AI learns to play Ms Pac Man

Learning to Play Using Low-Complexity Rule-Based Policies: Illustrations through Ms. Pac-Man, a new paper published in the Journal of Artificial Intelligence Research 30 details a very successful experiment in teaching an AI to play Ms Pac Man:
The researchers had agents play 50 games using different RL methods. They found that methods utilizing the cross-entropy policies performed better than methods that were hand-crafted. As they explained, the basic idea of cross-entropy is that it selects the most successful actions, and modifies the distribution of actions to become more peaked around these selected actions.

During the game, the AI agent must make decisions on which way to go, which are governed by ruled-based policies. When the agent has to make a decision, she checks her rule list, starting with the rules with highest priority. In Ms. Pac-Man, ghost avoidance has the highest priority because ghosts will eat her. The next rule say that if there is an edible ghost on the board, then the agent should chase it, because eating ghosts results in the highest points.

One rule that the researchers found to be surprisingly effective was the rule that the agent should not turn back, if all directions are equally good. This rule prevents Ms. Pac-Man from traveling over paths where the dots have already been eaten, resulting in no points.

Link (via /.)


  1. This is some very sophisticated AI stuff, I can’t make much sense of the .pdf article. If anyone can enlighten us on how this is a major breakthrough from traditional logic-based AI, please feel free.

  2. The article says they chose Ms.PacMan because the ghosts were random. Wrong.

    The ghosts have priority levels of their own. They’re seemingly random, but have an attack order. Its generally related to reducing either the vertical or horizontal distance and taking into account the direction of pac man, then coming to the decision based on a set number of pixels before an intersection on the maze (some decide sooner, some later).

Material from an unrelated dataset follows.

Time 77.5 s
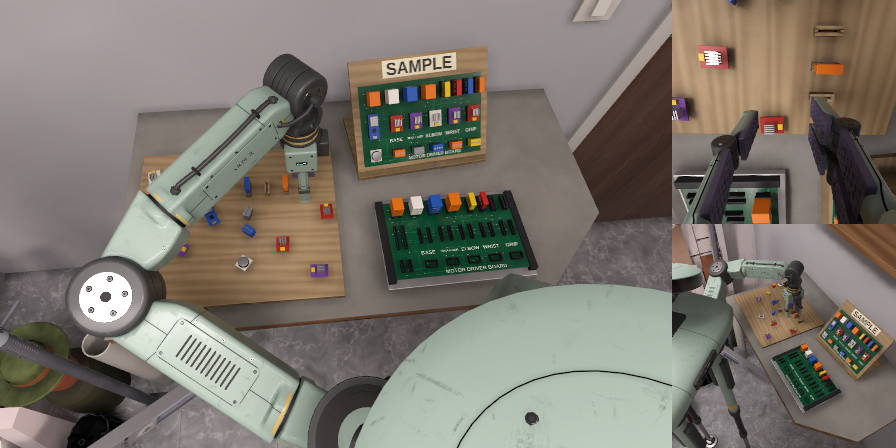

The ghosts will clue the user in based on the shifting of their eyes. There are lengthy FAQs on this.

    Anyways, it was a neat survey… and seemingly random… but they could have possibly reverse engineered the ghosts rules first, then plot out ways around that.

  3. How did Ms. Pac-man get to the position she is shown at in the illustration that accompanies this article?

  4. @#4 – I believe there was an Asimov (the writer, not the magazine) story that was based around the same idea; a robot that started as a proof-reader at a University, then eventually progressed to the point of writing the material it proofread. Ultimately the robot was sabotaged by a luddite professor, if I remember correctly.

    Life imitates art imitates life.

  5. The difference between RL and traditional AI is that in RL the agent is supposed to find the optimal strategy on its own (ie. without a programmer telling him to go up or down for specific situations).

    The agent recieves a penalty (or scores points) for every action it takes and by randomly trying out all possible action it gradually learns which actions optimise its winnings, until it hopefully ends up with an optimal solution.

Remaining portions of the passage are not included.